01Why route every call through one gateway
When every service calls LLM providers directly, you get scattered API keys, no shared cost visibility, and painful model swaps. A single gateway fixes all three: one place for secrets, one tracing and cost surface, and the freedom to change models without touching the services that use them.
02A pure-data codec per provider
The trick is a two-layer abstraction. A generic HTTP wrapper handles transport; a per-provider codec — pure data in, pure data out — encodes the request and decodes the response. Because the codec does no I/O, it is trivially unit-testable offline.
type ProviderCodec interface {
EncodeRequest(req ChatRequest) ([]byte, error)
DecodeResponse(raw []byte) (ChatResponse, error)
Endpoint(model string) string
AuthHeader(key string) (string, string)
}
// One generic caller for every provider.
func (g *Gateway) Chat(ctx context.Context, p Provider, req ChatRequest) (ChatResponse, error) {
codec := g.codecs[p]
body, err := codec.EncodeRequest(req)
if err != nil { return ChatResponse{}, err }
raw, err := g.post(ctx, codec.Endpoint(req.Model), codec.AuthHeader(g.keys[p]), body)
if err != nil { return ChatResponse{}, err }
return codec.DecodeResponse(raw)
}03Normalizing the fiddly part: tool calls
The genuinely hard part is that providers disagree on the shapes that matter most.

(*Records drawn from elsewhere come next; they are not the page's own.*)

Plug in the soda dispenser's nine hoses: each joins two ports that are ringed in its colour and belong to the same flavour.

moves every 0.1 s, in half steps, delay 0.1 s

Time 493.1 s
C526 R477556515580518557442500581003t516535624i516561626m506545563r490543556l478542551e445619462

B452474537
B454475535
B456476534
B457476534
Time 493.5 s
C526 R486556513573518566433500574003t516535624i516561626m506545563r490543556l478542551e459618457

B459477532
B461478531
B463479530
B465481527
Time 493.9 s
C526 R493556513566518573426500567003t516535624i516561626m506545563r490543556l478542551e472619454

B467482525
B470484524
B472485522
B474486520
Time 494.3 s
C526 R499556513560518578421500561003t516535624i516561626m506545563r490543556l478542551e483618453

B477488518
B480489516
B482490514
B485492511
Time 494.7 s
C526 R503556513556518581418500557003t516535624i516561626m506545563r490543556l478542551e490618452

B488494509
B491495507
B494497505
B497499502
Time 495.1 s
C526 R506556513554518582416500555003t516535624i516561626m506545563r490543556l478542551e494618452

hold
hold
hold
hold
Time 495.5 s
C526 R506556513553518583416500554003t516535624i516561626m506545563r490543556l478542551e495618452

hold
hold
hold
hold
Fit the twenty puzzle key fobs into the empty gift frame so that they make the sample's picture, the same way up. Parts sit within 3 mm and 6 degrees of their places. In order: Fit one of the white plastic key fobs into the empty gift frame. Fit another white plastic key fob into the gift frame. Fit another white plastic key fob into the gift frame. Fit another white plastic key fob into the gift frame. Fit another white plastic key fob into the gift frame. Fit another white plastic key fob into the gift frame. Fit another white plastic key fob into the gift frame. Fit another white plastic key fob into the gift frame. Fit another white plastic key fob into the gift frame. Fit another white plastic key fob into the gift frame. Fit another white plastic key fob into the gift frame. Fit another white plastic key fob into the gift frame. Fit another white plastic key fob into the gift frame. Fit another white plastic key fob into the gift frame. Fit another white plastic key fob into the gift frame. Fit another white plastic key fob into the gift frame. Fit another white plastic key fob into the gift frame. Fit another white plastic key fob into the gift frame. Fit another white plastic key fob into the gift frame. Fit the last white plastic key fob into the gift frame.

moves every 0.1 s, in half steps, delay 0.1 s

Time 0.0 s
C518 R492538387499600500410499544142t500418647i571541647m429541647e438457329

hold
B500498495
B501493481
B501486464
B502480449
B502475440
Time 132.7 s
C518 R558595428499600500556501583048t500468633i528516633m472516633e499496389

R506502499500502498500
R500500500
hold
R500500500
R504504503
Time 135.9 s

Tool calls are the worst offender — Anthropic returns tool_use blocks, OpenAI returns tool_calls, Gemini returns functionCall. The codec collapses them into one internal type so callers never branch on provider.
// Canonical shape the rest of the platform sees.
type ToolCall struct {
ID string
Name string
Input map[string]any
}
// Anthropic: content blocks of type "tool_use".
func decodeAnthropicTools(blocks []anthropicBlock) []ToolCall {
var out []ToolCall
for _, b := range blocks {
if b.Type == "tool_use" {
out = append(out, ToolCall{ID: b.ID, Name: b.Name, Input: b.Input})
}
}
return out
}
// OpenAI: tool_calls with JSON-string arguments.
func decodeOpenAITools(calls []openAIToolCall) []ToolCall {
var out []ToolCall
for _, c := range calls {
var input map[string]any
_ = json.Unmarshal([]byte(c.Function.Arguments), &input)
out = append(out, ToolCall{ID: c.ID, Name: c.Function.Name, Input: input})
}
return out
}04Cost and observability for free
Because every call funnels through one place, logging usage and cost becomes a single middleware — no per-service work. Track input and output tokens, apply per-model (and cache-aware) rates, and attribute spend to the calling service. Now “which feature is burning tokens?” is a query, not a guess.
func (g *Gateway) record(p Provider, model, service string, u Usage) {
rate := g.rates[model] // per-model pricing, cache-aware
cost := float64(u.InputTokens)*rate.In + float64(u.OutputTokens)*rate.Out
g.metrics.Observe(service, model, cost, u)
_ = g.db.InsertUsage(service, string(p), model, u, cost)
}05The payoff
Swapping a model for a cheaper or faster one becomes a config change, not a deploy. A/B testing models is trivial. Secrets live in one service. And every token of spend is attributable. The abstraction cost — a codec per provider — is paid once and amortized across every feature that touches an LLM.